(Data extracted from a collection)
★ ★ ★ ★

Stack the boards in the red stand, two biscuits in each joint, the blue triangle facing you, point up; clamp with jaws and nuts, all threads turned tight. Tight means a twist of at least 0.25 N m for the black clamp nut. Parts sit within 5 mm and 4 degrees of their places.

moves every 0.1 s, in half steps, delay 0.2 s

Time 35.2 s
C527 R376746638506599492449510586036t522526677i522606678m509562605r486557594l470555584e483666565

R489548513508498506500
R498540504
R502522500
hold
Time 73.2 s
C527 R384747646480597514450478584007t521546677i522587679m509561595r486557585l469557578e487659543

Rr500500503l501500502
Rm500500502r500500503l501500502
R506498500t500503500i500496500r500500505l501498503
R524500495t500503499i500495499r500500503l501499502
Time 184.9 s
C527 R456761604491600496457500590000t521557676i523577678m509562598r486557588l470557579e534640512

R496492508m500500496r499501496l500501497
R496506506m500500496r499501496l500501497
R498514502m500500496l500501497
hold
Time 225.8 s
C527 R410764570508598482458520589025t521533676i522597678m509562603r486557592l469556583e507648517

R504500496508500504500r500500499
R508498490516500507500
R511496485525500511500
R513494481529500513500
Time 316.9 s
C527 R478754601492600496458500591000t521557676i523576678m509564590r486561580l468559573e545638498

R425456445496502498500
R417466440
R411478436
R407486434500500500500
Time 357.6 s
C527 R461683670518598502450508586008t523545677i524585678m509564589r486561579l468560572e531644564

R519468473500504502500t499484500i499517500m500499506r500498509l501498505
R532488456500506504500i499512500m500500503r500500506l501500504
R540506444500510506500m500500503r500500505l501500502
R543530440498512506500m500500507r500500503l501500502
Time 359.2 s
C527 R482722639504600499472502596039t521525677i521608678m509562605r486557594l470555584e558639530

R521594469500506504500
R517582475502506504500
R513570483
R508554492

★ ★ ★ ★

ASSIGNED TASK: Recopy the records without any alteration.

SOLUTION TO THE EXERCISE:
Stack the boards in the red stand, two biscuits in each joint, the blue triangle facing you, point up; clamp with jaws and nuts, all threads turned tight. Tight means a twist of at least 0.25 N m for the black clamp nut. Parts sit within 5 mm and 4 degrees of their places.

moves every 0.1 s, in half steps, delay 0.2 s

Time 35.2 s
C527 R376746638506599492449510586036t522526677i522606678m509562605r486557594l470555584e483666565

R489548513508498506500
R498540504
R502522500
hold
Time 73.2 s
C527 R384747646480597514450478584007t521546677i522587679m509561595r486557585l469557578e487659543

Rr500500503l501500502
Rm500500502r500500503l501500502
R506498500t500503500i500496500r500500505l501498503
R524500495t500503499i500495499r500500503l501499502
Time 184.9 s
C527 R456761604491600496457500590000t521557676i523577678m509562598r486557588l470557579e534640512

R496492508m500500496r499501496l500501497
R496506506m500500496r499501496l500501497
R498514502m500500496l500501497
hold
Time 225.8 s
C527 R410764570508598482458520589025t521533676i522597678m509562603r486557592l469556583e507648517

R504500496508500504500r500500499
R508498490516500507500
R511496485525500511500
R513494481529500513500
Time 316.9 s
C527 R478754601492600496458500591000t521557676i523576678m509564590r486561580l468559573e545638498

R425456445496502498500
R417466440
R411478436
R407486434500500500500
Time 357.6 s
C527 R461683670518598502450508586008t523545677i524585678m509564589r486561579l468560572e531644564

R519468473500504502500t499484500i499517500m500499506r500498509l501498505
R532488456500506504500i499512500m500500503r500500506l501500504
R540506444500510506500m500500503r500500505l501500502
R543530440498512506500m500500507r500500503l501500502
Time 359.2 s
C527 R482722639504600499472502596039t521525677i521608678m509562605r486557594l470555584e558639530

R521594469500506504500
R517582475502506504500
R513570483
R508554492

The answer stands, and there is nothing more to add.